5.8.06
Volume 2, Issue 14
And baby that's what dreams are made of...
the environment
An Open Letter to the National Park Service

by Keith Pille

Dear National Park People:

Several years ago, my wife and I just spent a week in your Apostle Islands National Lakeshore in Wisconsin, and it was pretty neat. The islands were nice to look at, and Lake Superior is nut-busting cool.

Thing is, I think the island experience is good, but not great. You float around and look at islands and, well, after a while they all look the same. It's sort of inert. And that's too bad, because I think that it could really be something extraordinary if you'd just make some investments to spiff up your infrastructure. You need to stoke up the adrenaline factor, you know what I mean? Make those islands ROCK.

Have you, for instance, thought of introducing a sort of musical boat cruise tour? The wife and I took a rather pedestrian sightseeing cruise through the islands, and the entire time I kept thinking how much better it would be if the boat had humongous speakers mounted on the top deck blasting out some kick-ass rock and roll. Run with me on this... the boat sits next to the dock in Bayfield and all of the passengers have finished boarding. Suddenly, the boat rises as the hydrofoil plane is extended (this plan works much better if you use an all-hydrofoil fleet), everyone hears the opening guitar riff to Guns 'N' Roses' "Welcome to the Jungle." You know as well as I do that when you hear that, something awesome is about to go down.

The way I see it, the next hour is spent zipping around the islands at moderate speed (say, 20 knots) to some tunes that allow for a nice mellow roll while people dig the islands... I'm thinking Dark Side of the Moon because it flows so well, but that's just a suggestion. You could always spin different discs for different crowds; if they don't look like a Floyd bunch, maybe some Flying Burrito Brothers (but only Parsons-era, though; the other guys were a bunch of strokers, really, and they're shit without Parsons). It's up to you.

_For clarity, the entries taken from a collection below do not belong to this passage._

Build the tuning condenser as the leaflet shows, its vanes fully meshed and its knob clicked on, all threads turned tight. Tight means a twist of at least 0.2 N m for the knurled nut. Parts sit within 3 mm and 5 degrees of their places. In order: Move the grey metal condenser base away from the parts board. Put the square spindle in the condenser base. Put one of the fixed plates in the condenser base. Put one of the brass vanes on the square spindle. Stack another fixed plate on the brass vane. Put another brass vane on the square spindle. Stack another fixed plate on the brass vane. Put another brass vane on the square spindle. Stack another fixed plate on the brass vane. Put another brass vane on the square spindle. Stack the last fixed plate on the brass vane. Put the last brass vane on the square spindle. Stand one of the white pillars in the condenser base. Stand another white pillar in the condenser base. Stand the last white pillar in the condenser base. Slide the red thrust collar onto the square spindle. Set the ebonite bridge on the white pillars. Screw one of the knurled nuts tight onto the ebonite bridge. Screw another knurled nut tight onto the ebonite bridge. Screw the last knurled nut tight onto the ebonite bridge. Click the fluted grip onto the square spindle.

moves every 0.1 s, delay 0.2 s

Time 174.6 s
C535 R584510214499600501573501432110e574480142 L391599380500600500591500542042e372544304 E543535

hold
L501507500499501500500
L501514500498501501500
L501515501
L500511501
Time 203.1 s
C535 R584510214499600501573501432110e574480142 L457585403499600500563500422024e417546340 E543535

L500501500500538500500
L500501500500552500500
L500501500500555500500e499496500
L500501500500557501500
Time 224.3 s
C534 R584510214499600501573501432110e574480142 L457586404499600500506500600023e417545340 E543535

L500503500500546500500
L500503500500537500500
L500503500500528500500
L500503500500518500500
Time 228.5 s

The important thing is that you end the cruise right. The skipper should make sure that, by the end of the middle section, he's got the boat out towards the outer edge of the islands, pointing back to the mainland, with a pretty tight channel to travel through if he wants to get back to Bayfield. Then he gets on the PA and tells everyone to hang onto their hats, because he's about to pull some crazy shit. Then he puts on Van Halen's "Dreams" and slowly but steadily opens up the hydrofoil's throttle until the mofo's doing 50 knots as he weaves his way in and out of the islands on the way home, kicking up a roostertail you can see in Michigan. Hot damn! I'm psyched just thinking about it. You could even fake hitting a sea kayak to give the passengers some blood and guts action.

I'm confident that if you went with something like this (I vote "the Xtremely Rockin Apostle Adventure," but once again, that's up to you), you'd see revenues climb like a son of a bitch and your funding issues would be a thing of the past. I bet you'd out-draw Yellowstone. Who wants to see bears and geysers when you can waste a fake kayak at 50 knots?

Hope you find this helpful,

Keith Pille

PS: You might also want to look into installing laser shows into all of those lighthouses you've got out there. They'd work really nicely with the music, and it's not like anyone needs a lighthouse these days.

PPS: The wife also says that you should boat some local high school kids out to the beaches on the islands and have them reenact pirate scenes. I think she's on to something.